Zapytana o porównanie modelu walki z epidemią w Wielkiej Brytanii i na kontynencie Maria Libura stwierdziła: „[…]Słychać już głosy krytyczne, że unikając narodowej kwarantanny rząd próbuje uniknąć odpowiedzialności, na przykład za małe firmy, które i tak zaczynają tracić, gdyż sporo klientów zmienia zachowania pod wpływem informacji z innych krajów Europy i rezygnuje z wielu usług. To jest chyba główna różnica w podejściu Brytyjczyków i naszym: państwa kontynentalnej Europy, w tym Polska, postawiły w działaniach i komunikacji społecznej na zupełnie inne wartości”.
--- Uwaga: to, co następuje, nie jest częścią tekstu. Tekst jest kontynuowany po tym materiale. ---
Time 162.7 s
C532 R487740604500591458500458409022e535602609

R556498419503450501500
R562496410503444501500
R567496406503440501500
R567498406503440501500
„Nawet jeśli lekarz i pielęgniarki podejmą trud pracy w czasie epidemii, to wielu z nich może zachorować. Problem nie dotyczy zresztą wyłącznie szpitali zakaźnych. A skalę zagrożenia pokazuje bogata Norwegia, która zakazała wyjazdu z kraju pracownikom własnej ochrony zdrowia do końca kwietnia, czy Hiszpania, która wzięła prywatne szpitale w zarząd komisaryczny do odwołania” – stwierdziła Libura.
„Obecny konsensus klinicystów jest taki, że większość z lekkimi objawami lub bez powinna trafić do domu i pozostawać w kontakcie ze służbami medycznymi. Szpitale trzeba zostawić dla tych, którzy wymagają intensywnej opieki medycznej. Inna sprawa, że statystyki mogą być bardzo mylące. […] Wystarczy, że państwa stosują tak odmienne strategie testowania, że liczby przypadków są słabo porównywalne między krajami”– argumentowała ekspertka Centrum Analiz Klubu Jagiellońskiego.
„Wykupienie zapasów jedzenia dla rodziny na dwa tygodnie jest całkiem racjonalne, jeżeli człowiek słyszy z mediów i oświadczeń rządu, że tyle co najmniej ma zostać w domu. Nie widzę powodu, żeby taką zapobiegliwość ośmieszać. Robienie z tego memów to chyba objaw jakichś kompleksów: musimy zawsze widzieć się w złym świetle, pokazywać, że coś jest z nami nie w porządku. A przecież w wielu krajach wprost zalecono: zróbcie zapasy na 2 tygodnie, bo tyle być może będziecie musieli siedzieć w domu” – argumentowała Libura.